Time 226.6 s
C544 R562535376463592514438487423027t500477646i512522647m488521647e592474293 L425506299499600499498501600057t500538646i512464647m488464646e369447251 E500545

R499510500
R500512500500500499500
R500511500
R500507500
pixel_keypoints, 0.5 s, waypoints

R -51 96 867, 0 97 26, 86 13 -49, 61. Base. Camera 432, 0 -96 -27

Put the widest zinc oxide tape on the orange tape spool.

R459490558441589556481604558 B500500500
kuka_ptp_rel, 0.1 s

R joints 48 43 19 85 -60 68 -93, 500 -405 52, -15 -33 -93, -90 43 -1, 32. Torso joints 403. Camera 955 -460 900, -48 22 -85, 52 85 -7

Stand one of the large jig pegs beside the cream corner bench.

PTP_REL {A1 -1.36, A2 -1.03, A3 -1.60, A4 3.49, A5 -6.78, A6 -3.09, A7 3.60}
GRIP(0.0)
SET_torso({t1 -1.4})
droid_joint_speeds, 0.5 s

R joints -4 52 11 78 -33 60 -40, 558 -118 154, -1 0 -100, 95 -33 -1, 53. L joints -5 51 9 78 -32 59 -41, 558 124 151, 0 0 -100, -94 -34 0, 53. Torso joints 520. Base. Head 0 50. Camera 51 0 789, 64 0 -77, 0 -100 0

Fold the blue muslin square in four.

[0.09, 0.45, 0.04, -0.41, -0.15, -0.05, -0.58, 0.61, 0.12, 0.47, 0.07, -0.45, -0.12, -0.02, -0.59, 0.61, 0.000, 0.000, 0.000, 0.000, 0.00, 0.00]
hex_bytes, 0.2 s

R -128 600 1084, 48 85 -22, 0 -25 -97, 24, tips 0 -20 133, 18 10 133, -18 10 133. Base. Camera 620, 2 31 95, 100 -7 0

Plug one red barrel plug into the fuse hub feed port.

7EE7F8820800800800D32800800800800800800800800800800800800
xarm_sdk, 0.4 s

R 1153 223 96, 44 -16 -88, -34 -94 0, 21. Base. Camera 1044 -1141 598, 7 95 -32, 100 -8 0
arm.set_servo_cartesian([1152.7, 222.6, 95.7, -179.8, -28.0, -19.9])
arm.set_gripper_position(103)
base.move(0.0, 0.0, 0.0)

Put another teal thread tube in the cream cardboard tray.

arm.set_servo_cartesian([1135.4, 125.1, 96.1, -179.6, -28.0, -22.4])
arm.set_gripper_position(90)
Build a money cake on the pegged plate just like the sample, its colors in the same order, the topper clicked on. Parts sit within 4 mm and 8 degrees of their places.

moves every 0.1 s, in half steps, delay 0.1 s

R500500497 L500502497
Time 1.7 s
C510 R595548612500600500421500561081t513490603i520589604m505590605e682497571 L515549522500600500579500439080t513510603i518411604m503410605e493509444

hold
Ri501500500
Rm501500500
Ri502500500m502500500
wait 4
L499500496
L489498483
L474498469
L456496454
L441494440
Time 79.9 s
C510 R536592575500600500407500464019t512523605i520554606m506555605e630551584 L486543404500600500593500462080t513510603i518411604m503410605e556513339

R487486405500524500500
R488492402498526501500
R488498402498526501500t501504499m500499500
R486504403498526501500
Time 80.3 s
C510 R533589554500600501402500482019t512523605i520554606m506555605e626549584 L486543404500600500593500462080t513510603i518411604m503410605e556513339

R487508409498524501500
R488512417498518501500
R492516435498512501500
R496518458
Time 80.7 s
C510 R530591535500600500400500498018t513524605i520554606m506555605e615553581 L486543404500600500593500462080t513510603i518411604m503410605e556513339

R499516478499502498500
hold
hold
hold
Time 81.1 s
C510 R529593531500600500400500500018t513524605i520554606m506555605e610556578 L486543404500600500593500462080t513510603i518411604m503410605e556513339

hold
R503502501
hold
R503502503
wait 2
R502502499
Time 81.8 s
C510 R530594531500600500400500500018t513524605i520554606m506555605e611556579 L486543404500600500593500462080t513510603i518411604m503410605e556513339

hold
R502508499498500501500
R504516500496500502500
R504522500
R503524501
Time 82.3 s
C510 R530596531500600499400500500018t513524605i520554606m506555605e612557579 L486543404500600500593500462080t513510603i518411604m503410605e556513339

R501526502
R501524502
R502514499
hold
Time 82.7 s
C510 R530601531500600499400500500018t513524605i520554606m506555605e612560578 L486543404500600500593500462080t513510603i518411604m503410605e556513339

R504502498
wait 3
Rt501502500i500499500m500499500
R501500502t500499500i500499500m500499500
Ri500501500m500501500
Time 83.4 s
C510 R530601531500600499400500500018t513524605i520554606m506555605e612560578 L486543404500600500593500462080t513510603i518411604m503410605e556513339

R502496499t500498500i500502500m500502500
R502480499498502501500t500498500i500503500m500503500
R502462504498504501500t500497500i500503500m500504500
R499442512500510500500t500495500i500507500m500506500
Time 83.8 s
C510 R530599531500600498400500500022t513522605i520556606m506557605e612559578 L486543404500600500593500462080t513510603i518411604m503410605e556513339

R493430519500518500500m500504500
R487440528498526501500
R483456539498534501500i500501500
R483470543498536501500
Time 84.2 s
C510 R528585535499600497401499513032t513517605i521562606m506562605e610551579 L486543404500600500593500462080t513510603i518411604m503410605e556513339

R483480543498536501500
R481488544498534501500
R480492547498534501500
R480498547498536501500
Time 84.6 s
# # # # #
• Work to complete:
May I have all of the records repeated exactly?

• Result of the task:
Time 226.6 s
C544 R562535376463592514438487423027t500477646i512522647m488521647e592474293 L425506299499600499498501600057t500538646i512464647m488464646e369447251 E500545

R499510500
R500512500500500499500
R500511500
R500507500
pixel_keypoints, 0.5 s, waypoints

R -51 96 867, 0 97 26, 86 13 -49, 61. Base. Camera 432, 0 -96 -27

Put the widest zinc oxide tape on the orange tape spool.

R459490558441589556481604558 B500500500
kuka_ptp_rel, 0.1 s

R joints 48 43 19 85 -60 68 -93, 500 -405 52, -15 -33 -93, -90 43 -1, 32. Torso joints 403. Camera 955 -460 900, -48 22 -85, 52 85 -7

Stand one of the large jig pegs beside the cream corner bench.

PTP_REL {A1 -1.36, A2 -1.03, A3 -1.60, A4 3.49, A5 -6.78, A6 -3.09, A7 3.60}
GRIP(0.0)
SET_torso({t1 -1.4})
droid_joint_speeds, 0.5 s

R joints -4 52 11 78 -33 60 -40, 558 -118 154, -1 0 -100, 95 -33 -1, 53. L joints -5 51 9 78 -32 59 -41, 558 124 151, 0 0 -100, -94 -34 0, 53. Torso joints 520. Base. Head 0 50. Camera 51 0 789, 64 0 -77, 0 -100 0

Fold the blue muslin square in four.

[0.09, 0.45, 0.04, -0.41, -0.15, -0.05, -0.58, 0.61, 0.12, 0.47, 0.07, -0.45, -0.12, -0.02, -0.59, 0.61, 0.000, 0.000, 0.000, 0.000, 0.00, 0.00]
hex_bytes, 0.2 s

R -128 600 1084, 48 85 -22, 0 -25 -97, 24, tips 0 -20 133, 18 10 133, -18 10 133. Base. Camera 620, 2 31 95, 100 -7 0

Plug one red barrel plug into the fuse hub feed port.

7EE7F8820800800800D32800800800800800800800800800800800800
xarm_sdk, 0.4 s

R 1153 223 96, 44 -16 -88, -34 -94 0, 21. Base. Camera 1044 -1141 598, 7 95 -32, 100 -8 0
arm.set_servo_cartesian([1152.7, 222.6, 95.7, -179.8, -28.0, -19.9])
arm.set_gripper_position(103)
base.move(0.0, 0.0, 0.0)

Put another teal thread tube in the cream cardboard tray.

arm.set_servo_cartesian([1135.4, 125.1, 96.1, -179.6, -28.0, -22.4])
arm.set_gripper_position(90)
Build a money cake on the pegged plate just like the sample, its colors in the same order, the topper clicked on. Parts sit within 4 mm and 8 degrees of their places.

moves every 0.1 s, in half steps, delay 0.1 s

R500500497 L500502497
Time 1.7 s
C510 R595548612500600500421500561081t513490603i520589604m505590605e682497571 L515549522500600500579500439080t513510603i518411604m503410605e493509444

hold
Ri501500500
Rm501500500
Ri502500500m502500500
wait 4
L499500496
L489498483
L474498469
L456496454
L441494440
Time 79.9 s
C510 R536592575500600500407500464019t512523605i520554606m506555605e630551584 L486543404500600500593500462080t513510603i518411604m503410605e556513339

R487486405500524500500
R488492402498526501500
R488498402498526501500t501504499m500499500
R486504403498526501500
Time 80.3 s
C510 R533589554500600501402500482019t512523605i520554606m506555605e626549584 L486543404500600500593500462080t513510603i518411604m503410605e556513339

R487508409498524501500
R488512417498518501500
R492516435498512501500
R496518458
Time 80.7 s
C510 R530591535500600500400500498018t513524605i520554606m506555605e615553581 L486543404500600500593500462080t513510603i518411604m503410605e556513339

R499516478499502498500
hold
hold
hold
Time 81.1 s
C510 R529593531500600500400500500018t513524605i520554606m506555605e610556578 L486543404500600500593500462080t513510603i518411604m503410605e556513339

hold
R503502501
hold
R503502503
wait 2
R502502499
Time 81.8 s
C510 R530594531500600500400500500018t513524605i520554606m506555605e611556579 L486543404500600500593500462080t513510603i518411604m503410605e556513339

hold
R502508499498500501500
R504516500496500502500
R504522500
R503524501
Time 82.3 s
C510 R530596531500600499400500500018t513524605i520554606m506555605e612557579 L486543404500600500593500462080t513510603i518411604m503410605e556513339

R501526502
R501524502
R502514499
hold
Time 82.7 s
C510 R530601531500600499400500500018t513524605i520554606m506555605e612560578 L486543404500600500593500462080t513510603i518411604m503410605e556513339

R504502498
wait 3
Rt501502500i500499500m500499500
R501500502t500499500i500499500m500499500
Ri500501500m500501500
Time 83.4 s
C510 R530601531500600499400500500018t513524605i520554606m506555605e612560578 L486543404500600500593500462080t513510603i518411604m503410605e556513339

R502496499t500498500i500502500m500502500
R502480499498502501500t500498500i500503500m500503500
R502462504498504501500t500497500i500503500m500504500
R499442512500510500500t500495500i500507500m500506500
Time 83.8 s
C510 R530599531500600498400500500022t513522605i520556606m506557605e612559578 L486543404500600500593500462080t513510603i518411604m503410605e556513339

R493430519500518500500m500504500
R487440528498526501500
R483456539498534501500i500501500
R483470543498536501500
Time 84.2 s
C510 R528585535499600497401499513032t513517605i521562606m506562605e610551579 L486543404500600500593500462080t513510603i518411604m503410605e556513339

R483480543498536501500
R481488544498534501500
R480492547498534501500
R480498547498536501500
Time 84.6 s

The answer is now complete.